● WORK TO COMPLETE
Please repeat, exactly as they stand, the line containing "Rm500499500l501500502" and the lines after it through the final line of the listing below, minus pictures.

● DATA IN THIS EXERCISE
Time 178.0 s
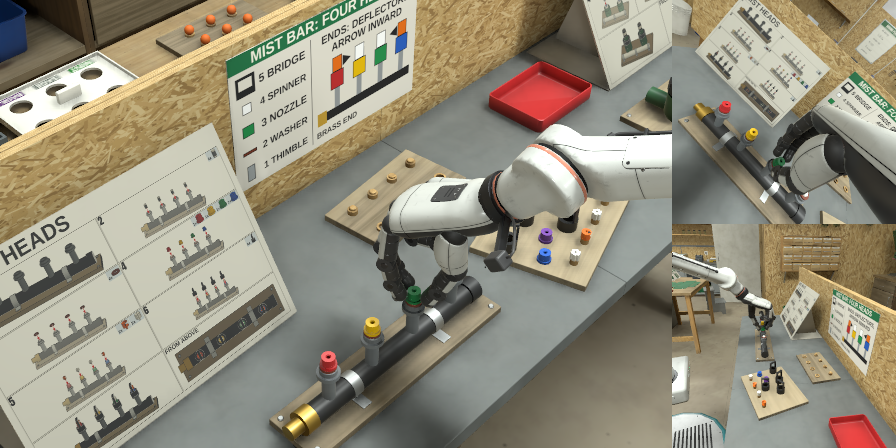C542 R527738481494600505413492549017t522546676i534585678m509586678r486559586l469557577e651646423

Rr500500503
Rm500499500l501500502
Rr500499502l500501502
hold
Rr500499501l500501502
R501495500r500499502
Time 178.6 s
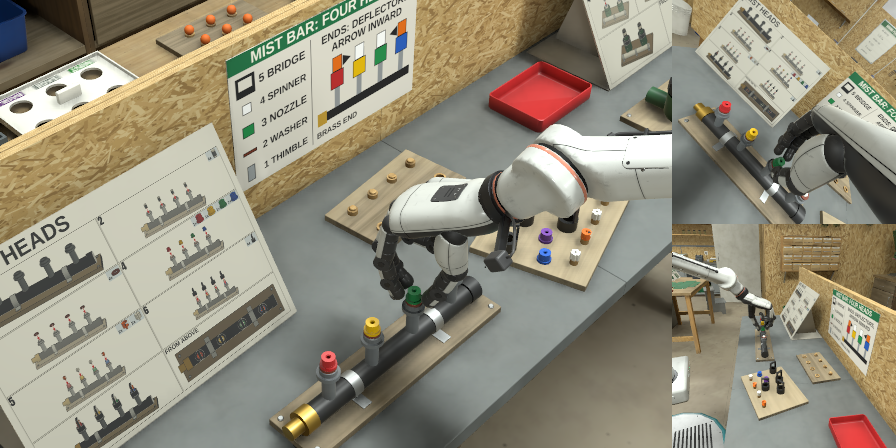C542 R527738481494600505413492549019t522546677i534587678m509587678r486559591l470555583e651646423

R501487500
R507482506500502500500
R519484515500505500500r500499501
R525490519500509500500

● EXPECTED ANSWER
Rm500499500l501500502
Rr500499502l500501502
hold
Rr500499501l500501502
R501495500r500499502
Time 178.6 s
C542 R527738481494600505413492549019t522546677i534587678m509587678r486559591l470555583e651646423

R501487500
R507482506500502500500
R519484515500505500500r500499501
R525490519500509500500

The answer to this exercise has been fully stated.